Mandatory sentencing guidelines are present for most crimes in England, with the judge sentencing a defendant upon a verdict of guilty.

A “solicitor” generally has all of the contact with the client, performs all the legal research and prepares legal memorandums and motions. All trial preparation is generally handled by the “solicitor”. A “barrister” is the attorney who actually appears as lead counsel in court for the client. The “barrister” is hired or retained by the “solicitor” and the “solicitor” must pay the “barrister” for his services regardless of whether or not the client pays the “solicitor.”

In England it is very common for private attorneys to continually switch roles within the system. Again, this is a major departure from American practice. Private solicitors and barristers can be hired on a case-by-case basis by the government to serve as a prosecutor. It is very common for private attorneys in England to serve as a judge for a year or two and then return to private practice as either a solicitor or a barrister.
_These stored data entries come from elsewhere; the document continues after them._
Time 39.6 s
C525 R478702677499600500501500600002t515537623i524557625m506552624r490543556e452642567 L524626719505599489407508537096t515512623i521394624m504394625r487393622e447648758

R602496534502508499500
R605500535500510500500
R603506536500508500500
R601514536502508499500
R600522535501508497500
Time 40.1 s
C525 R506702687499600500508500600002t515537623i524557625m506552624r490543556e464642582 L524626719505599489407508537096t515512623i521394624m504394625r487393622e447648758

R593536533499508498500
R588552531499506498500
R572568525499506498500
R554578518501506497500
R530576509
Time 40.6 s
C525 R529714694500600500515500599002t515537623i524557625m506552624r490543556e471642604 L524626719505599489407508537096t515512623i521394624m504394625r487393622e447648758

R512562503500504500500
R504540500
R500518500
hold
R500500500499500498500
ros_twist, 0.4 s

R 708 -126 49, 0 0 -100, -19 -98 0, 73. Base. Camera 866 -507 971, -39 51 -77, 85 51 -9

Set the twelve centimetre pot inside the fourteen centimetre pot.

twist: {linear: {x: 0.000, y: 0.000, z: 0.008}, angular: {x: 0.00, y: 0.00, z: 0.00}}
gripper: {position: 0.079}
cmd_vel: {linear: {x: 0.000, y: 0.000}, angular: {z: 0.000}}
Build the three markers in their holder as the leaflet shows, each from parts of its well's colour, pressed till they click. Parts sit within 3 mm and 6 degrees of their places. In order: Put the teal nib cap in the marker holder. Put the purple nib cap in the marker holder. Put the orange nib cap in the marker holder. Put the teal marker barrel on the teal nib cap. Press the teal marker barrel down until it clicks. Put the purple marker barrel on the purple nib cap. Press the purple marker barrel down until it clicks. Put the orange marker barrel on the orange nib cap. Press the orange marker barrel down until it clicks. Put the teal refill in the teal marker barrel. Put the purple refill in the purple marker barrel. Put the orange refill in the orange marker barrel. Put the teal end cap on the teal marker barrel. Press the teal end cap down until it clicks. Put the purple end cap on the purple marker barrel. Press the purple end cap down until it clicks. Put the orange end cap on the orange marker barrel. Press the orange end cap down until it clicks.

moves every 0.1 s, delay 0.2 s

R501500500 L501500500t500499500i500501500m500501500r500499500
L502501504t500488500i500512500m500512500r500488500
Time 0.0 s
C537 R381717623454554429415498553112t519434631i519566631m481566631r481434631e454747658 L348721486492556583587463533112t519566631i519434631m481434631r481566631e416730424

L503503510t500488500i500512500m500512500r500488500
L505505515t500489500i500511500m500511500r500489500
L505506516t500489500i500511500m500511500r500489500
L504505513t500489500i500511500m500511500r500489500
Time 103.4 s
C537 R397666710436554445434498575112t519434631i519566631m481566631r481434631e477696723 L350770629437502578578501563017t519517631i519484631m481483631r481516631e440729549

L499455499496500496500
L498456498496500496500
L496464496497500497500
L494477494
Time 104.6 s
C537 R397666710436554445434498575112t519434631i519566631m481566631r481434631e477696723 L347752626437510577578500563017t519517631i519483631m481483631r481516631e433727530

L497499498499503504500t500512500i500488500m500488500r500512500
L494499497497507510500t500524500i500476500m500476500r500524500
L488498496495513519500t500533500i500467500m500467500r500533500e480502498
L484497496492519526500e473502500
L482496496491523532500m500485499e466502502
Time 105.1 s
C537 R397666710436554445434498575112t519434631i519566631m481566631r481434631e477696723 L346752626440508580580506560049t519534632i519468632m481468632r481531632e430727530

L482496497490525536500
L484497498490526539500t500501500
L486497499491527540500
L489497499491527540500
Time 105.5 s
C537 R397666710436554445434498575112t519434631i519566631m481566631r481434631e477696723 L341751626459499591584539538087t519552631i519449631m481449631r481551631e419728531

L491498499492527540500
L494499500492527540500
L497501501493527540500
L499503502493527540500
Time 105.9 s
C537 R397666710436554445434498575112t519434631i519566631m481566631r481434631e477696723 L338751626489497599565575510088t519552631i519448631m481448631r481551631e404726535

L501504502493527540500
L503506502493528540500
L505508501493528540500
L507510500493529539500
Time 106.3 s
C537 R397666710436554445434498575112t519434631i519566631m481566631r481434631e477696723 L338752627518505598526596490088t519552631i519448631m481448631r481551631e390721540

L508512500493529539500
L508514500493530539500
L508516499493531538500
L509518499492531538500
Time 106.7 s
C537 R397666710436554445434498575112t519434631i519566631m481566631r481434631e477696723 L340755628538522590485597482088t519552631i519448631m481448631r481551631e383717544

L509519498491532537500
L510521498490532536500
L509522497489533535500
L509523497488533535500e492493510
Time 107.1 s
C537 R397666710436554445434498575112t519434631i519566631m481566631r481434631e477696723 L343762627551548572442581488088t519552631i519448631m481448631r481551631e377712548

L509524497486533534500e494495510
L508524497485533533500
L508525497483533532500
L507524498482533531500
Finally, at the conclusion of the discovery process in England, both the prosecution and the defense are mandated and required to file a joint “case statement” with the court. This document is presented to the jury and contains all points of agreement and stipulations that are present in the case. The “case statement” also outlines specifically points that are contested between the government and the defense. Neither party is allowed to vary from the agreed upon “case statement” submitted to the court prior to the start of the trial.